Artificial Intelligence

Backward Chaining

Introduction: Backward chaining (a la Prolog) is more like finding what initial conditions form a path to your goal. At a very basic level it is a backward search from your goal to find conditions that will fulfil it.

Backward chaining is used for interrogative applications (finding items that fulfil certain criteria) - one commercial example of a backward chaining application might be finding which insurance policies are covered by a particular reinsurance contract.
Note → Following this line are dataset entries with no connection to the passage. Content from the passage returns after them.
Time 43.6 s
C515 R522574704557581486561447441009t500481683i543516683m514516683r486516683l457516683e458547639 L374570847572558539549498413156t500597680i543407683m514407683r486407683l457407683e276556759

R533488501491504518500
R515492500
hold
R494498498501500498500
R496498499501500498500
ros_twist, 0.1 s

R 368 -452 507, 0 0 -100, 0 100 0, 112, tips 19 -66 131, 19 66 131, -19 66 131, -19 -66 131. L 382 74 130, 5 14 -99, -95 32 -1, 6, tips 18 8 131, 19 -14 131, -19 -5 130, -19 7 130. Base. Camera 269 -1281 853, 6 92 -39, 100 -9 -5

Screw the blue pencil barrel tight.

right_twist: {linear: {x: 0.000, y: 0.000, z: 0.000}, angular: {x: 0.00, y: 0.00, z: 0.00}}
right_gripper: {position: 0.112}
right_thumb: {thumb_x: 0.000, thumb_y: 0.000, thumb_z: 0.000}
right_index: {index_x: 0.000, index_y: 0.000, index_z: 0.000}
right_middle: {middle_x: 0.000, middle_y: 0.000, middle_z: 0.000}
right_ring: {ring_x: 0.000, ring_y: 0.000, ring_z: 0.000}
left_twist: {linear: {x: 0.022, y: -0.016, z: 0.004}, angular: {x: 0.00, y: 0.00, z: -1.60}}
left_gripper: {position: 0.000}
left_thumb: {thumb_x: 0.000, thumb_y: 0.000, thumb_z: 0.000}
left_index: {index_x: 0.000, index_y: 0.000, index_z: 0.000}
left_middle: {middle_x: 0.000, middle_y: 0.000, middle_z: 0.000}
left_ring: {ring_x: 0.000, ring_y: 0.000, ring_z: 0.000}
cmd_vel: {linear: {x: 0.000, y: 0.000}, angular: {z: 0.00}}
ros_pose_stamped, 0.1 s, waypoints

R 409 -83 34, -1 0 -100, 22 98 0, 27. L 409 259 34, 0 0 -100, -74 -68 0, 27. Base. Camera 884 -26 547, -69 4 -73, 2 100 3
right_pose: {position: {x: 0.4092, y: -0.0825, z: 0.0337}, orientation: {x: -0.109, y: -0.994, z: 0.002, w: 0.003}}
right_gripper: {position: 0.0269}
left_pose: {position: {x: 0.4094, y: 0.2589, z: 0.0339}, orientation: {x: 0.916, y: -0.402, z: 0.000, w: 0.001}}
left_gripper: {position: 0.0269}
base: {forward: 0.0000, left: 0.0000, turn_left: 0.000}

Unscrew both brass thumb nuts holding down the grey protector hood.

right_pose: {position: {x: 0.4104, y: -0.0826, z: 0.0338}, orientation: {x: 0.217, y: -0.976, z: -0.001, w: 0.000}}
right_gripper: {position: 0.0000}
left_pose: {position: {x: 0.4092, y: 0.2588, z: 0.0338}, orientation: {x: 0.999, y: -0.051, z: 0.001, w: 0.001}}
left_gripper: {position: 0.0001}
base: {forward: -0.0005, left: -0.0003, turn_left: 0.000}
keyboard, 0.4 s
CONCLUSIONS (HYPOTHESES) ) ASSERTIONS: The pseudocode that follows is for a naive implementation of backward chaining.

Backward-Chaining(H)
if H matches an assertion in working memory then
return true
end if
if there is no rule with a consequent that matches H then
ASK USER or ASSUME false
end if
for every rule R with a consequent that matches H do
if for all antecedents A of rule R, we have Backward-Chaining(A) = true then
return true
end if
end for
return false

Note the recursive nature of backward chaining. Note also that the for-loop creates the or-nodes of the goal (and/or) tree, while the if-statement inside that for-loop creates the and-nodes. Other more efficient implementations are possible. For instance, we might add assertion to the working memory for later reuse as we find them to be true during the backward chaining process. Also, many variants resulting from different implementation decisions are possible. For example, the system can ask the user even after all rules with a consequent that match the hypothesis fail. Another option is to use conflict resolution to decide the order in which the system will consider the rules with consequents that match the hypothesis (in the for-loop).